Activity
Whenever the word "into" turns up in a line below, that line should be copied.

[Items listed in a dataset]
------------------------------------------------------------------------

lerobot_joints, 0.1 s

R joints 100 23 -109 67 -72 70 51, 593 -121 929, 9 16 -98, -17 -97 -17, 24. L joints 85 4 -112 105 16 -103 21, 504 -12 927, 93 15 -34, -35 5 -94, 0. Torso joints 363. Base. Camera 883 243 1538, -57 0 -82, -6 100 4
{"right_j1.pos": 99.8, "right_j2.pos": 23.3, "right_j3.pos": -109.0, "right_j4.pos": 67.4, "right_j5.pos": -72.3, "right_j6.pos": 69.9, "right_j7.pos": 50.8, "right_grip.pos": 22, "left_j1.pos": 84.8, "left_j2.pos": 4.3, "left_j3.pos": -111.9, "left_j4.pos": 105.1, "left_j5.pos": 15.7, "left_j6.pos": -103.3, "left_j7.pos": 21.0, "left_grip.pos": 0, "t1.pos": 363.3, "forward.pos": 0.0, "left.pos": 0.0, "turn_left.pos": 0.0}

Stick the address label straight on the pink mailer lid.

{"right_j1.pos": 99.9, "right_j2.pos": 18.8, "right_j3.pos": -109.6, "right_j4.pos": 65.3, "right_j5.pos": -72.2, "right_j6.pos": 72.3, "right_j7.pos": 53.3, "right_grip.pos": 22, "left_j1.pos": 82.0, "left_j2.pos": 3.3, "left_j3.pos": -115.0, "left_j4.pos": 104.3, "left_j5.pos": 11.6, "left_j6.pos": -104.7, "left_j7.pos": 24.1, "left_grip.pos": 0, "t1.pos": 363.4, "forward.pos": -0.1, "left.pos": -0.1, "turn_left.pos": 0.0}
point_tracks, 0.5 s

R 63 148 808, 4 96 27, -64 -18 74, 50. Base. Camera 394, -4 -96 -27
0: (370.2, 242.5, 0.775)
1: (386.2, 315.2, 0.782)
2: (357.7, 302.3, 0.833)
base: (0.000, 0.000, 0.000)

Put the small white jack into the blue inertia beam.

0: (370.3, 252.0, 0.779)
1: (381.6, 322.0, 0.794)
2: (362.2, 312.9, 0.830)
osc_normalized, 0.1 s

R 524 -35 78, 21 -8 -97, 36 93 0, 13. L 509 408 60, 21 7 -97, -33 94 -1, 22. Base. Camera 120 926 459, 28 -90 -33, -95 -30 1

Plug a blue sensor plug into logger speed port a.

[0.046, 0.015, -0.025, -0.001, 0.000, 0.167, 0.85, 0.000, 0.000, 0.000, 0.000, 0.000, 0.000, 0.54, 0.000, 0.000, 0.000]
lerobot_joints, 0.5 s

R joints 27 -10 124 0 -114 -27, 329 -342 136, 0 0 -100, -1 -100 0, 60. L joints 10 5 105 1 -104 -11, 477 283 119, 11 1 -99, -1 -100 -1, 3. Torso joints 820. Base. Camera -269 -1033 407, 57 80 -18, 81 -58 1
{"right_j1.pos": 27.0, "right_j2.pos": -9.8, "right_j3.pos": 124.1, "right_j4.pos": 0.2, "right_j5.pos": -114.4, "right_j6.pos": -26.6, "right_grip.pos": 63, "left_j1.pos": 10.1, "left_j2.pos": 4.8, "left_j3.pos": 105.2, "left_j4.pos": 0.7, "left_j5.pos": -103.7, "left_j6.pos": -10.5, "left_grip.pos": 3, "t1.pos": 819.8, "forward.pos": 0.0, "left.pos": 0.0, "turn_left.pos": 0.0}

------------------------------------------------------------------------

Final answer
Put the small white jack into the blue inertia beam.
Plug a blue sensor plug into logger speed port a.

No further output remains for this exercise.